FOREX Fundamental analysis for EURUSD on March 13, 2023
The news about the bankruptcy of SVB bank overshadowed the effect of the United States labor market release, although Non-farm Payrolls was not bad at all. The 311,000 jobs created in February spoke strongly about the steady recovery of the US economy, despite the Fed's hard line.
At the same time, according to NFP, the unemployment rate rose to 3.6% for the period and average wage growth fell to 4.6% from 5.9%.
US Employment Dynamics

On Friday, the Fed's rate outlook changed. Derivatives raised the probability of monetary tightening by 25 basis points from 30% to 60%, setting a rate ceiling of 5%, well below Thursday's forecast of 5.7%. What's more, investors are once again discussing the dovish reversal of the regulator. In a word, the news for the dollar is not so pleasant.

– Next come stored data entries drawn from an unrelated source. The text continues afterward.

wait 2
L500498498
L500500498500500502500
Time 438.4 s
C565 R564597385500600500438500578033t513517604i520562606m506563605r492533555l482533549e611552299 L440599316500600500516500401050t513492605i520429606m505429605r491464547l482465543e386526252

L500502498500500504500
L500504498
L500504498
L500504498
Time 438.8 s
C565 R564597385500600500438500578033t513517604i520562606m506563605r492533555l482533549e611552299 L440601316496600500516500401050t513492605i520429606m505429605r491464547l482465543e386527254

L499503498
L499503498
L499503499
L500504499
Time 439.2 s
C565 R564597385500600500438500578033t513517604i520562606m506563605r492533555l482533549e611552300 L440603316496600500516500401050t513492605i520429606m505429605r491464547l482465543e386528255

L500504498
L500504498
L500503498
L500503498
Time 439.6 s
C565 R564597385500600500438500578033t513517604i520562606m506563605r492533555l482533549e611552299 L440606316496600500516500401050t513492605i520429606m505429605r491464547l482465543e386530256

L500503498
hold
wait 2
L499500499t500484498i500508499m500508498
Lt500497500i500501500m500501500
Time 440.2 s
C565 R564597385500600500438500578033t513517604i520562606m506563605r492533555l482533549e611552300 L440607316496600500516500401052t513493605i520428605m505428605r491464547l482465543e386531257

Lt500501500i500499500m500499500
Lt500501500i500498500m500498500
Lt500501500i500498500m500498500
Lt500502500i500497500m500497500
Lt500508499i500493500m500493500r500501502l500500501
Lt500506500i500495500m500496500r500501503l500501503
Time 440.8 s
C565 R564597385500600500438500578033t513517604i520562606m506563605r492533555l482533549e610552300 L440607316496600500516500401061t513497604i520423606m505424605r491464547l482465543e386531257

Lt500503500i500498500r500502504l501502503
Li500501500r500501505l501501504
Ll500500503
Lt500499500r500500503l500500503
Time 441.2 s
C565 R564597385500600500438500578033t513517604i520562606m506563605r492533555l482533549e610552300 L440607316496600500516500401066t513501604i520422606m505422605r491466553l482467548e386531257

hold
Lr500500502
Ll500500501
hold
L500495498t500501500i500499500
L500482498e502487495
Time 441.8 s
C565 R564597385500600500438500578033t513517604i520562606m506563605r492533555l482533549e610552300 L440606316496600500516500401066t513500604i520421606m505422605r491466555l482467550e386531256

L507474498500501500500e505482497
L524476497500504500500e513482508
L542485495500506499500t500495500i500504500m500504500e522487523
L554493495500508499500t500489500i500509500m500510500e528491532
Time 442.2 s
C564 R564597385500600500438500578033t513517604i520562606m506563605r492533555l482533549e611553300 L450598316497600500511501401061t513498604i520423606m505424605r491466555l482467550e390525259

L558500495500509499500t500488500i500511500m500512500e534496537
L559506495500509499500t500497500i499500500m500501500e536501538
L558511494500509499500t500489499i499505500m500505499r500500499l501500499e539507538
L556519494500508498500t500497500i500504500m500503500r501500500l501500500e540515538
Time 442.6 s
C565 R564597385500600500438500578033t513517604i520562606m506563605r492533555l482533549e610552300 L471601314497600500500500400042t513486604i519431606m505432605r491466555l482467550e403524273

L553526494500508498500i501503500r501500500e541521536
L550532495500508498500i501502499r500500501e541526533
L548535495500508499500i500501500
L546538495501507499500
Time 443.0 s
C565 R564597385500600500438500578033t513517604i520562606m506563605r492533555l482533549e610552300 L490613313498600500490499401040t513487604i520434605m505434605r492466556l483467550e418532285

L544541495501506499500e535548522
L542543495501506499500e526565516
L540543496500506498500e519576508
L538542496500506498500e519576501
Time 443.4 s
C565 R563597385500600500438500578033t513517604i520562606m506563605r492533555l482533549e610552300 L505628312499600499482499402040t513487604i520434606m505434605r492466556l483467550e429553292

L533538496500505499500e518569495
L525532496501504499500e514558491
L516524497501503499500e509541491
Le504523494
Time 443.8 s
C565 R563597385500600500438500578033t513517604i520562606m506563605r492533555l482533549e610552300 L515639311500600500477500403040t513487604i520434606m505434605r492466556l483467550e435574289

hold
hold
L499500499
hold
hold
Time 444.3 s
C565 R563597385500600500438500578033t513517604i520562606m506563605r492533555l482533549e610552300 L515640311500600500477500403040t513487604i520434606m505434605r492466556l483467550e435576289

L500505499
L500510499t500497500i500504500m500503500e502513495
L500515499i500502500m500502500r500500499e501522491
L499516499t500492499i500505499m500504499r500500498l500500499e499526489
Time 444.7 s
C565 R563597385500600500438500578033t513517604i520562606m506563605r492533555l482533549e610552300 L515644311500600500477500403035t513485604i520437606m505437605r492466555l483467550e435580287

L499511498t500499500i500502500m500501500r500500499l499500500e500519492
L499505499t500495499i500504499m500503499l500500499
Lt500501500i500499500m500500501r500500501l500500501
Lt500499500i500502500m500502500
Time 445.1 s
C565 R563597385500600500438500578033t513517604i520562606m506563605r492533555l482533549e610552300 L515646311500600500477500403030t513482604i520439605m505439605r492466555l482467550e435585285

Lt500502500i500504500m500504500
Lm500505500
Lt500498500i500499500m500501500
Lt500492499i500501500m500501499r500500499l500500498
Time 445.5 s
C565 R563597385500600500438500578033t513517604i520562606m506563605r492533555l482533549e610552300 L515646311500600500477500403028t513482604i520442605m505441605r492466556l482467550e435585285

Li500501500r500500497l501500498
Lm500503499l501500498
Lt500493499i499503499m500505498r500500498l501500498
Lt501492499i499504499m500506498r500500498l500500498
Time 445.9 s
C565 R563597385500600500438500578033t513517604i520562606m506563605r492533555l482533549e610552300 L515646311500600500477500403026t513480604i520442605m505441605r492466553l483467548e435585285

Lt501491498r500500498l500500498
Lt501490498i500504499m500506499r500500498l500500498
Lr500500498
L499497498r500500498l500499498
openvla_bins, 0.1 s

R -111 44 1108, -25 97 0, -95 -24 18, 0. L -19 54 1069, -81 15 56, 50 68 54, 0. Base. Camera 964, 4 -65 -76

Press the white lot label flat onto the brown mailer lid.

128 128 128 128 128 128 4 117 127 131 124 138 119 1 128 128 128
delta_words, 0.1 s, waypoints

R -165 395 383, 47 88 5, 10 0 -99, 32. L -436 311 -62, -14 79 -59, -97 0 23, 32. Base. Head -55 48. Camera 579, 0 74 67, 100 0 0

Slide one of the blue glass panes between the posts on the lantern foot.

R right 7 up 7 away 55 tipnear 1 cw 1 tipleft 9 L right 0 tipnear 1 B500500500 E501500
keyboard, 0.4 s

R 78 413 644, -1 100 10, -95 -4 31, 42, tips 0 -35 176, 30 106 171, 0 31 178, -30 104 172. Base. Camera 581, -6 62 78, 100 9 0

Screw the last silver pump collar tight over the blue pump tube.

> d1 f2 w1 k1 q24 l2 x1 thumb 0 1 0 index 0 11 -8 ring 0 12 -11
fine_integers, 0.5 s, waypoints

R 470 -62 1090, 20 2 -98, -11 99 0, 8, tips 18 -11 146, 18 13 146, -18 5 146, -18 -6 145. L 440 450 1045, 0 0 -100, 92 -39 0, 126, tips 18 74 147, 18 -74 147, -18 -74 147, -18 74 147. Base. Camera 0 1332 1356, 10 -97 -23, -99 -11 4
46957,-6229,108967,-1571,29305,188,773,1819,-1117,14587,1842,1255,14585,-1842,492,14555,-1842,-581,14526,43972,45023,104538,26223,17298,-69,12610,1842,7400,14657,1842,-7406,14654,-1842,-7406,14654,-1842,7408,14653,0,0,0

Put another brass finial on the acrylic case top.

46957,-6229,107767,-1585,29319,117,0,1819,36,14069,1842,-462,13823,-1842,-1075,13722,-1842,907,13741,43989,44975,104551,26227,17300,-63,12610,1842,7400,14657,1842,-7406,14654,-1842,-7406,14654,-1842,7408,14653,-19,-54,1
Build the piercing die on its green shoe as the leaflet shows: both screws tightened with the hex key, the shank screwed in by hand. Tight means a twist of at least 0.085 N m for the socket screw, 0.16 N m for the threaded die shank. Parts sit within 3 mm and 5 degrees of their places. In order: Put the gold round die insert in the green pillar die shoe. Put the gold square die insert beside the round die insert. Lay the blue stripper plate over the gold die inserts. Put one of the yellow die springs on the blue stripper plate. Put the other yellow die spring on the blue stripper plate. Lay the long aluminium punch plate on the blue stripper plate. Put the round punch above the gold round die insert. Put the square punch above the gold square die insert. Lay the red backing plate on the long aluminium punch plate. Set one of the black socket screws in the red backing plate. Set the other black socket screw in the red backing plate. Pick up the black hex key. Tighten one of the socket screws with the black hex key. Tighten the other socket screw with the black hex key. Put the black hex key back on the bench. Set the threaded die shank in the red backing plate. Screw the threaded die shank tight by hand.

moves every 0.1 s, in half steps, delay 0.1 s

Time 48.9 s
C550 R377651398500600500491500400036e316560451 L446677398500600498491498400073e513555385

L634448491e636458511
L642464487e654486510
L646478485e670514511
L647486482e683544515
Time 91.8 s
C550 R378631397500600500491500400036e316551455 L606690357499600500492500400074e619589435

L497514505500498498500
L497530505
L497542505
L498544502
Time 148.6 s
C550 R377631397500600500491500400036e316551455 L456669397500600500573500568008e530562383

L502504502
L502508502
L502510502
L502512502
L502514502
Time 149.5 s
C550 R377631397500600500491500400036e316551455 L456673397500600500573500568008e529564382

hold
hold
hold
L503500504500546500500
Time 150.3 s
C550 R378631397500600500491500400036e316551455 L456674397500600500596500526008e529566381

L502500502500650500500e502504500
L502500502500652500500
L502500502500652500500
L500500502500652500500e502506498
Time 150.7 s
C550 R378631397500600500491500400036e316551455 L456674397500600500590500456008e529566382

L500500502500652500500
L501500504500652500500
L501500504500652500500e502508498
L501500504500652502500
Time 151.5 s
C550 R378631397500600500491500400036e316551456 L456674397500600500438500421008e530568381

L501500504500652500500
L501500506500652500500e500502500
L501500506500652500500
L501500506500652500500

At the same time, positive signals keep coming from the Eurozone. Gas prices went down by 90% compared to the last summer, which has a stimulating effect on the economy of the Euro bloc. Some experts expect some GDP growth of 1.6% for the year, while earlier it was expected a decline by 1.3%.
Dynamics of expectations of Fed rate reduction by the end of 2023

If we add to that the expectations of the increase of the deposit rates by 50 basis points in March, the growth of EUR/USD looks quite reasonable. Our forex trading strategy implies buying when the pair fixes above 1.0575. Apparently, it's time for the bulls.